Popish Recusants Act 1592
- Parliament of England
- Long title: An Act for Restraining Popish Recusants to some certain Places of Abode.
- Citation: 35 Eliz. 1. c. 2
- Territorial extent: England and Wales

Dates
- Royal assent: 10 April 1593
- Commencement: 18 February 1593
- Repealed: 9 August 1844

Other legislation
- Repealed by: Roman Catholics Act 1844
- Relates to: Religion Act 1592;

Status: Repealed

Text of statute as originally enacted

= Popish Recusants Act 1592 =

Act of the Parliament of England

The Popish Recusants Act 1592 (35 Eliz. 1. c. 2) was an act of the Parliament of England.

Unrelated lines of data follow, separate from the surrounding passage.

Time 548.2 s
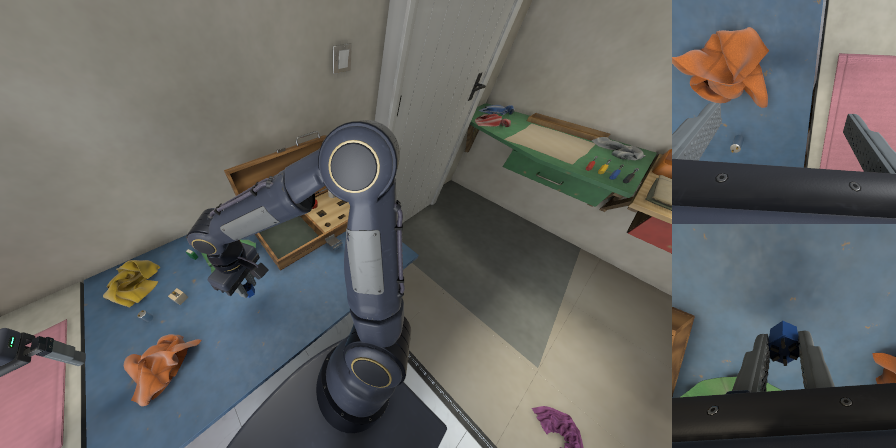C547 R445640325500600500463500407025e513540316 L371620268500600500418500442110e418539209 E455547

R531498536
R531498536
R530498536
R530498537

It was one of many acts imposed by the 8th Parliament of Elizabeth I to restrict and punish recusants for not joining the Church of England.

== The act ==
Introduction:

The act forbade Roman Catholic recusants from moving more than five miles from their house or otherwise they would forfeit all their property. It also stated that every person above age 16 will be lawfully convicted for "not repairing to some church, chapel, or usual place of common prayer"

== Subsequent developments ==
The whole act was repealed by section 1 of the Roman Catholics Act 1844 (7 & 8 Vict. c. 102).